Thanks to global-scale hostilities in the later times, especially during the WW-II, the memories of the First World War have long started dimming in human memories. Moreover, the war was fought a century ago -- quite a long time during when many direct war participants, injured victims and witnesses had left this world. The WW-I, or the Great War, nowadays comes alive in the chambers of researchers or in archives. But it was an apocalyptic global confrontation not experienced by humanity before. Thanks to its vast expanse and the scale of savagery, horror and the sufferings undergone by innocent people, the WW-I villains have earned global infamy. Later-day anti-war campaigns and forums termed the war a stigma on the 20th century human achievements. In spite of the war’s nationalism-fuelled, hubristic start in Europe, specifically in the Balkans, it ended in a great confusion. In fact, war experts still debate on what the nations gained from the four-year-long global confrontation involving more than 70 nations and 70 million troops. The death tally puts the number of soldiers at 10 million and the civilians at between 5 and 10 million. Apart from the war, hundreds of thousands of non-combatants died from famine, forced displacements and the following civil wars in Russia, Eastern Europe and Turkey. Had not the enforcement of the 1918 Armistice and the Versailles Treaty of 1920 put into effect, the dragging of the senseless war would have exacted a heavier toll on mankind. Many remain oblivious to the fact that toxic gas was also used in this war.
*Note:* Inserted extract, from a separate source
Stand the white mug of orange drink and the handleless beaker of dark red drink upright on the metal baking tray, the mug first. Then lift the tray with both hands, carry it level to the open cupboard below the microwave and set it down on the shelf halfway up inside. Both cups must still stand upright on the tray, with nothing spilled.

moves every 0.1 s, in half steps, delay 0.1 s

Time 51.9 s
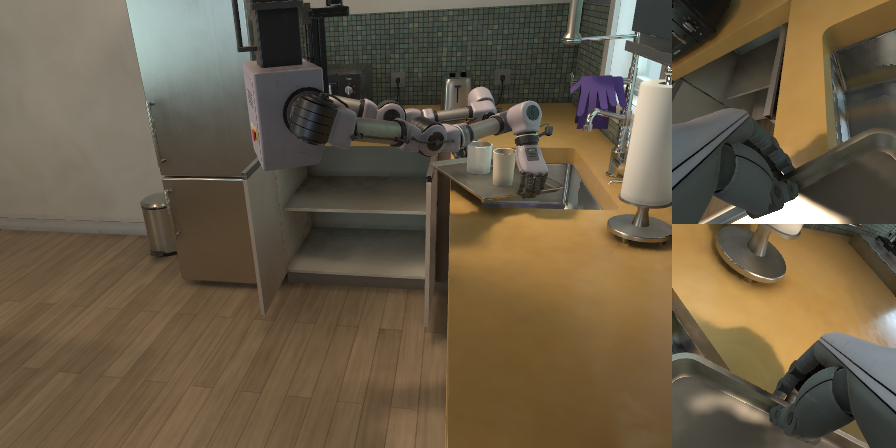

In reality, the Great War had been far from being over in 1918. It just took a pause. Meanwhile, Hitler's perverse 'national socialism' and the vile Nazi ambitions began taking root in the war-battered Germany. To the chagrin of post-WW-I peace dreamers, the 1914-1918 hostilities emerged as a prelude to the more disastrous Second World War spanning 1939 to 1945. With the collapse of the expansionist Austro-Hungarian and Ottoman Empires in 1918, nationalism-fired individual powers emerged in a space of two decades. In a way, the ghosts of the First World War had just past over their baton to the global theatre torn by the demonic atrocities let loose by the Third Reich's war lords led by Hitler, Italy's Mussolini and Japan's General Tojo. Like in the previous war, the WW-II also sucked in the world powers into another annihilative vortex.

In spite of the US barbaric atomic attacks on the already vanquished Japan at the war's fag end, as well as Japan's brutalities on the Pacific Front, the WW-II triggered a string of changes in the global geo-politics and economy. In the case of world economy, the impact was quite far-reaching. The defeated Germany and Japan, in particular, had been made to eat humble pie, with their economic backbone broken miserably. Following the phases of economic depression, the US economy eventually began getting on its feet. In fact, the whole Europe, as well as the then Soviet Union, had to undergo mid- or long-term economic woes in the post-WW-II era.

Meanwhile, the war's end led to the independence of a number of colonised countries in Africa and the greater Asia. After being ruled by the British East India Company and the British Empire for two hundred years, the Indian sub-continent witnessed the creation of two independent states, Pakistan and India, in 1947. On the other hand, the behemoth world organisation, the United Nations (UN), came into being in 1945. Unlike the short-lived League of Nations, the UN's relevance and utility is strongly felt still in 2018. Compared to these changes in the global perspective, the WW-I now appears a senseless frenzy of killings and destruction. By default, the 1939-1945 war had brought about scores of changes in the 20th century world. To the sub-continent it meant a lot. Despite the participation of more than 1.0 million people from undivided India in the WW-I as part of the allied forces, with 74,000 of them killed, the sub-continent got nothing back then. To the colonised Indian sub-continent, the WW-I stood literally for futile martyrdoms and socio-economic woes.